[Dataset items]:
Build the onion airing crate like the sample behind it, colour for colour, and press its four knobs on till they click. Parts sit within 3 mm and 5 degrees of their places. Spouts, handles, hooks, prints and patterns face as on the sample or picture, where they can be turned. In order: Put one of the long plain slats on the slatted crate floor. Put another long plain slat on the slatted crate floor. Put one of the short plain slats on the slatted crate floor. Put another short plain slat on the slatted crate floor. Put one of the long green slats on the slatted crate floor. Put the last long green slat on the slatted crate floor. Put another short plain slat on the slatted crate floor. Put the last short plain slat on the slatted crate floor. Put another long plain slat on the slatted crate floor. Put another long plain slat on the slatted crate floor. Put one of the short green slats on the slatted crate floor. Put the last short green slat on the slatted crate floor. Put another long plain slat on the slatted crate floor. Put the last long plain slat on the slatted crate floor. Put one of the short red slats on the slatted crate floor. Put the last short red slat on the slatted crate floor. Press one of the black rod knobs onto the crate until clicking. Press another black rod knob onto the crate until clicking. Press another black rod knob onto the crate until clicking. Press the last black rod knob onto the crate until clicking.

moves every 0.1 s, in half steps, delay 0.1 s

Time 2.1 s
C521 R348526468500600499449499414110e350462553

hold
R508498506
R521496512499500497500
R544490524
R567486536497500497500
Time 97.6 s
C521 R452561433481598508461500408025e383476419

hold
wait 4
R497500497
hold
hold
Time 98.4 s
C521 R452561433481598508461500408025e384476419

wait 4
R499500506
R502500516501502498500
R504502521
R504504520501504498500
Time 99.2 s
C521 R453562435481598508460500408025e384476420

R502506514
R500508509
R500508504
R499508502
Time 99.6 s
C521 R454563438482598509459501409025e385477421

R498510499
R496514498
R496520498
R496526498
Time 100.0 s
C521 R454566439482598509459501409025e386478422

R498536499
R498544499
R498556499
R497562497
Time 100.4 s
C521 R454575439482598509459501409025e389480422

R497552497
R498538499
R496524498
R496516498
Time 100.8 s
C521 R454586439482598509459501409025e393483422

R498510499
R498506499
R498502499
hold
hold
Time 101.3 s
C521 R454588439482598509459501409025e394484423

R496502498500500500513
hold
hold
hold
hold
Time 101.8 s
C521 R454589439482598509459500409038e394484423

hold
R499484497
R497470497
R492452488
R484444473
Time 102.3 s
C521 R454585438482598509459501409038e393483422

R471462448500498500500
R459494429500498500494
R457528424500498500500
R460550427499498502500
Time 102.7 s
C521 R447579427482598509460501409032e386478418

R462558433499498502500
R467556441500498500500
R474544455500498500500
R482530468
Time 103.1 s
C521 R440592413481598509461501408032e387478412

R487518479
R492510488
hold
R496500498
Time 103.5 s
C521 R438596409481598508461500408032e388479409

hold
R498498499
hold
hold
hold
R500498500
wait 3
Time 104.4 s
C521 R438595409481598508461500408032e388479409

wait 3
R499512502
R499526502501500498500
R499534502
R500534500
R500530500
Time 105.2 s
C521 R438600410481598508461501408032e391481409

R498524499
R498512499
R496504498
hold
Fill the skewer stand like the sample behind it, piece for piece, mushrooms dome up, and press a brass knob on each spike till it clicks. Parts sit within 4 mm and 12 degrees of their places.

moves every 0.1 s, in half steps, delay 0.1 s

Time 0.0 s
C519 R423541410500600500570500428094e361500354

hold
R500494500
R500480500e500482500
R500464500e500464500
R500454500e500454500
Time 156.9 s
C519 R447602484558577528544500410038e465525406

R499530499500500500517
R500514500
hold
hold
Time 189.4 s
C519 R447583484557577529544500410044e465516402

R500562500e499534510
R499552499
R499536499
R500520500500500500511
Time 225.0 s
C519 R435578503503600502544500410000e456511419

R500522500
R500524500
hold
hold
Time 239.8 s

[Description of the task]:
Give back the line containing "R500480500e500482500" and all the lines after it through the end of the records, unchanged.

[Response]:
R500480500e500482500
R500464500e500464500
R500454500e500454500
Time 156.9 s
C519 R447602484558577528544500410038e465525406

R499530499500500500517
R500514500
hold
hold
Time 189.4 s
C519 R447583484557577529544500410044e465516402

R500562500e499534510
R499552499
R499536499
R500520500500500500511
Time 225.0 s
C519 R435578503503600502544500410000e456511419

R500522500
R500524500
hold
hold
Time 239.8 s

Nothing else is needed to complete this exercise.